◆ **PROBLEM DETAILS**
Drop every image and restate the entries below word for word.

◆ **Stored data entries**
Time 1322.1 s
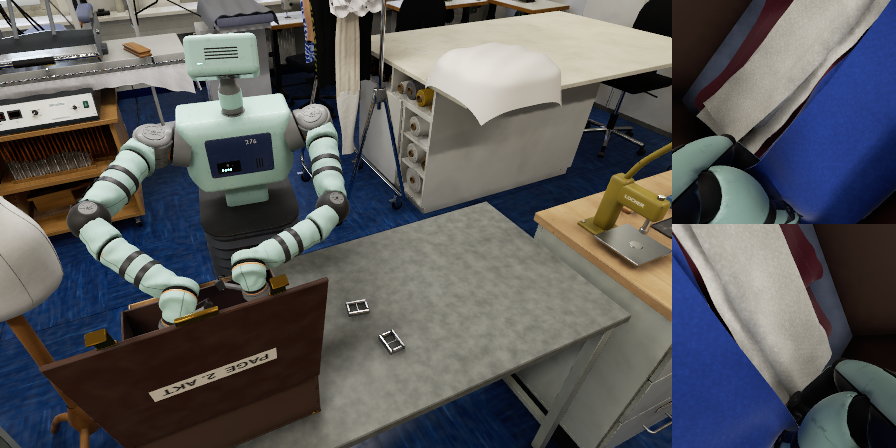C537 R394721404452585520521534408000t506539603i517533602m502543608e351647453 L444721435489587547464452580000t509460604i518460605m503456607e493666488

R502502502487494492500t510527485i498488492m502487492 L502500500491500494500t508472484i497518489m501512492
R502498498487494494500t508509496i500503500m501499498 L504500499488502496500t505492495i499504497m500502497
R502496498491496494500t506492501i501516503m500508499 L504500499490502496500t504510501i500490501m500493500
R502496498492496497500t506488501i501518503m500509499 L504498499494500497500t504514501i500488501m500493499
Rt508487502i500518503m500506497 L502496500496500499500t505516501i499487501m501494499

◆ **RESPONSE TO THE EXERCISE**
Time 1322.1 s
C537 R394721404452585520521534408000t506539603i517533602m502543608e351647453 L444721435489587547464452580000t509460604i518460605m503456607e493666488

R502502502487494492500t510527485i498488492m502487492 L502500500491500494500t508472484i497518489m501512492
R502498498487494494500t508509496i500503500m501499498 L504500499488502496500t505492495i499504497m500502497
R502496498491496494500t506492501i501516503m500508499 L504500499490502496500t504510501i500490501m500493500
R502496498492496497500t506488501i501518503m500509499 L504498499494500497500t504514501i500488501m500493499
Rt508487502i500518503m500506497 L502496500496500499500t505516501i499487501m501494499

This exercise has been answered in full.